Cool formula huh? There are 72 variables and 216 clauses. It's definitely in CNF. The only thing left to do is put it in DIMACS format so that a sat solver can actually consume it and produce us an answer! Given to Picosat, the output is:

s SATISFIABLE v 1 -2 -3 4 -5 -6 -7 8 -9 10 11 12 13 14 15 16 -17 18 -19 20 21 22 -23 24 -25 v 26 27 28 -29 -30 31 -32 -33 34 35 36 -37 38 39 40 -41 -42 -43 44 -45 46 -47 v 48 -49 -50 -51 52 -53 54 -55 56 57 58 59 -60 -61 62 63 -64 -65 66 67 -68 69 v 70 -71 -72 0

The integers [1,72] refer to the variables we made.

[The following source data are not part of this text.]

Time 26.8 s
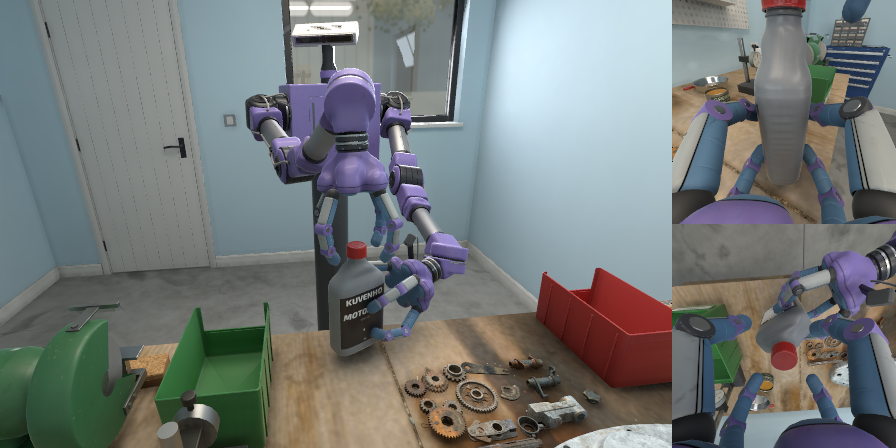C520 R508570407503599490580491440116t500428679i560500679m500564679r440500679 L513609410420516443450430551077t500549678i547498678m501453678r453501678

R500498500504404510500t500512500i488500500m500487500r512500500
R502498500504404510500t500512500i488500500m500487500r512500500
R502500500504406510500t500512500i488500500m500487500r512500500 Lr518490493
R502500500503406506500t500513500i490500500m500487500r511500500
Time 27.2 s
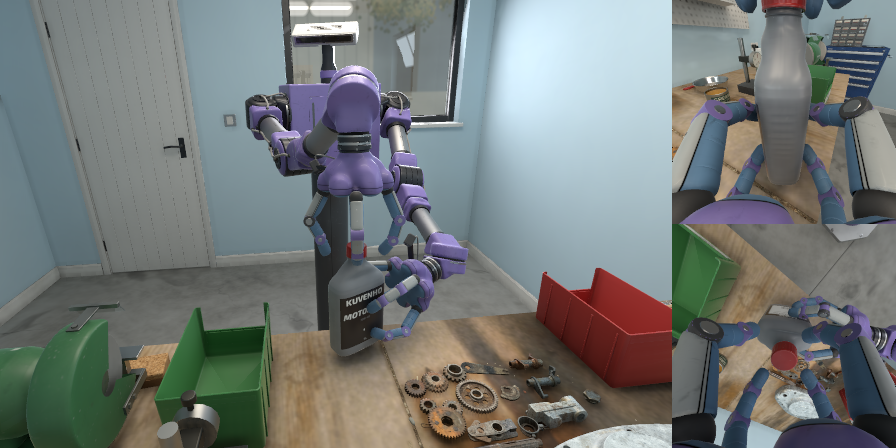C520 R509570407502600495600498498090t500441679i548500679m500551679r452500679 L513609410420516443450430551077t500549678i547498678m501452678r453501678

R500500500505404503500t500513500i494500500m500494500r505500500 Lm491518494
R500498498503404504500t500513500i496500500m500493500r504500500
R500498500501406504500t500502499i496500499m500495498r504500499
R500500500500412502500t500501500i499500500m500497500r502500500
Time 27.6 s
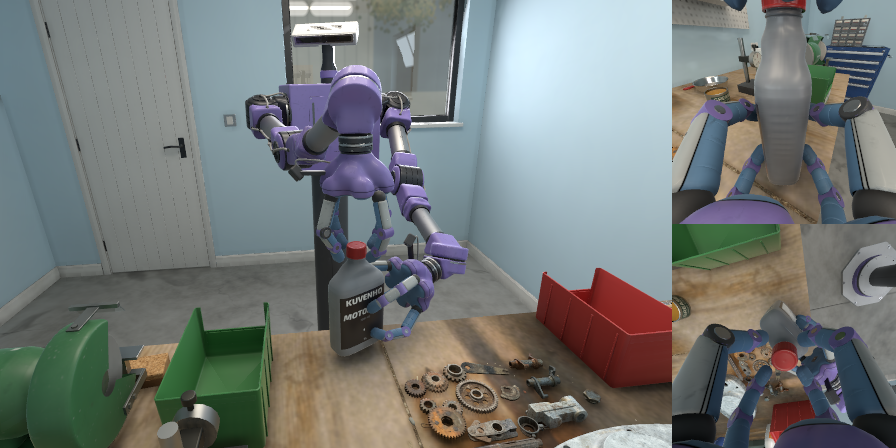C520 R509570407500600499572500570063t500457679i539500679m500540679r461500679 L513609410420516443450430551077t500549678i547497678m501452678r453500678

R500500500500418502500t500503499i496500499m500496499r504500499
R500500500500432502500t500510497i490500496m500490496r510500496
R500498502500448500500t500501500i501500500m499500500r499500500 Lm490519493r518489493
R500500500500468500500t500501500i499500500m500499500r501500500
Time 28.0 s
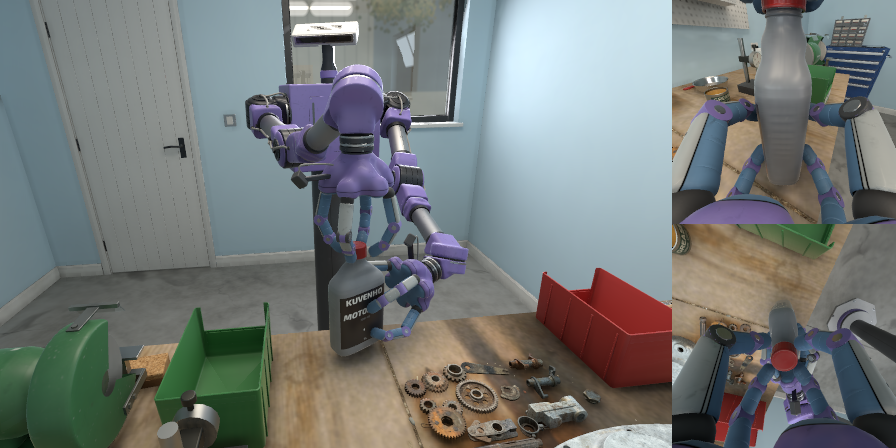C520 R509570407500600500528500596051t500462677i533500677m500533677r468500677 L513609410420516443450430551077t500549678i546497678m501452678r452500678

Positive values mean "true" while negative values mean "false". We discard assignments to the dummy "gate" variables which leaves us with:

x0: 0, x1: 0, x10: 0, x11: 1, x12: 0, x13: 1, x14: 0, x15: 1, x16: 1, x17: 1, x18: 1, x19: 0, x2: 0, x20: 1, x21: 1, x22: 0, x23: 0, x3: 1, x4: 1, x5: 0, x6: 1, x7: 1, x8: 0, x9: 0

Ordering the bits to get 001101111010100011011000. Separate the nibbles to get 0011-0111-1010-1000-1101-1000. Convert to hex to get 0x37A8D8.

Conclusion

I've loved digital logic ever since EEL3701 so reading about what Scott found in this challenge and seeing his screenshots really got me excited. SAT solving is something I've been reading and learning about recently and this was the perfect opportunity to put that nascent knowledge to the test.